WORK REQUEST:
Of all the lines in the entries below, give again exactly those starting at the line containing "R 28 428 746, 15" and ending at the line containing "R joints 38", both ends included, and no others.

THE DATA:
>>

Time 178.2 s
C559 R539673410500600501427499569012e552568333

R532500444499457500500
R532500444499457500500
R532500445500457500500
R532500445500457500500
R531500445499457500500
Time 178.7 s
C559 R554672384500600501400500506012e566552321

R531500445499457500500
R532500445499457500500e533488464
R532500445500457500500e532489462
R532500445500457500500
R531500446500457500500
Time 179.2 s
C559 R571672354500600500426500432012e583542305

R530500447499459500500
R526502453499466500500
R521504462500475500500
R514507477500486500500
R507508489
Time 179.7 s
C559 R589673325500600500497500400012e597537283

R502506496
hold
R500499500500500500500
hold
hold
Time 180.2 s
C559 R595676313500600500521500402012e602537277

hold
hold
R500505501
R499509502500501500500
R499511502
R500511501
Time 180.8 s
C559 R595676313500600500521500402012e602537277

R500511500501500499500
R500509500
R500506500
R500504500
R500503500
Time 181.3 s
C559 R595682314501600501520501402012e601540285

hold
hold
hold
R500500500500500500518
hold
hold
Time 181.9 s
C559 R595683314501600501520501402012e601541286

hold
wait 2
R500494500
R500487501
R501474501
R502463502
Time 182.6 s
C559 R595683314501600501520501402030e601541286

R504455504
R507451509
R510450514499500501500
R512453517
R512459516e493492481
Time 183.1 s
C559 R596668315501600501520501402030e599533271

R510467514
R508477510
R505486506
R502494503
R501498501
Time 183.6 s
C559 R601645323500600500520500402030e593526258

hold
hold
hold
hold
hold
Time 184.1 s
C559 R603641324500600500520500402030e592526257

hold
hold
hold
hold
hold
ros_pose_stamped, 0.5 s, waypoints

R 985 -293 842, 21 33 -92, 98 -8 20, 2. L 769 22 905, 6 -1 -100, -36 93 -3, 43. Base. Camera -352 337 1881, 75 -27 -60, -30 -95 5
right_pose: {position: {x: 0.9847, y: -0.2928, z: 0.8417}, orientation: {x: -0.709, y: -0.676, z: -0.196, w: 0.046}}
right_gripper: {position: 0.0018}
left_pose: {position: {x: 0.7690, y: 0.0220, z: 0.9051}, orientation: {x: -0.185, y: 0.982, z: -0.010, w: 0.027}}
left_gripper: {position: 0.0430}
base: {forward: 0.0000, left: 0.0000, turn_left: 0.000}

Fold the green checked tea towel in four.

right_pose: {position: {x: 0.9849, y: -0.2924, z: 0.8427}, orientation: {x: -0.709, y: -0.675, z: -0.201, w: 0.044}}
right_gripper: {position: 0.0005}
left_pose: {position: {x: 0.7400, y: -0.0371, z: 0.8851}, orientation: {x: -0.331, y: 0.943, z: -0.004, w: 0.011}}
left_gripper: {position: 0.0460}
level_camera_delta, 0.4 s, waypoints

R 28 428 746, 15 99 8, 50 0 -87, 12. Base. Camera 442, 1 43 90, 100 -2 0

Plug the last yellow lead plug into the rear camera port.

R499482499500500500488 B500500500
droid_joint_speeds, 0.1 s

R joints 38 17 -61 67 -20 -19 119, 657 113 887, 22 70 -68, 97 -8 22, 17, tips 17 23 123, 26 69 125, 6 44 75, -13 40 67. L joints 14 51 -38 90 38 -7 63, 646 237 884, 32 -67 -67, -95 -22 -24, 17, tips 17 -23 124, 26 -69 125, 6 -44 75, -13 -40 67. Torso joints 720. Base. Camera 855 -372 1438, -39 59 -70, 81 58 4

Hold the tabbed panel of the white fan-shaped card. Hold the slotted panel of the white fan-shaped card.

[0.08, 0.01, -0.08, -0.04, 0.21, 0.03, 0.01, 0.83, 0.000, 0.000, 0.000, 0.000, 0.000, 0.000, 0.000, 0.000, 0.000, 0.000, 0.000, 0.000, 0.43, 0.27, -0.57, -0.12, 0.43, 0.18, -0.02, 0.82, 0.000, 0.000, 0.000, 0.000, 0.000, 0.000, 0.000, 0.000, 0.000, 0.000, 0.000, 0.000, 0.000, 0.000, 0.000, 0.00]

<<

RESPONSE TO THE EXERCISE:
R 28 428 746, 15 99 8, 50 0 -87, 12. Base. Camera 442, 1 43 90, 100 -2 0

Plug the last yellow lead plug into the rear camera port.

R499482499500500500488 B500500500
droid_joint_speeds, 0.1 s

R joints 38 17 -61 67 -20 -19 119, 657 113 887, 22 70 -68, 97 -8 22, 17, tips 17 23 123, 26 69 125, 6 44 75, -13 40 67. L joints 14 51 -38 90 38 -7 63, 646 237 884, 32 -67 -67, -95 -22 -24, 17, tips 17 -23 124, 26 -69 125, 6 -44 75, -13 -40 67. Torso joints 720. Base. Camera 855 -372 1438, -39 59 -70, 81 58 4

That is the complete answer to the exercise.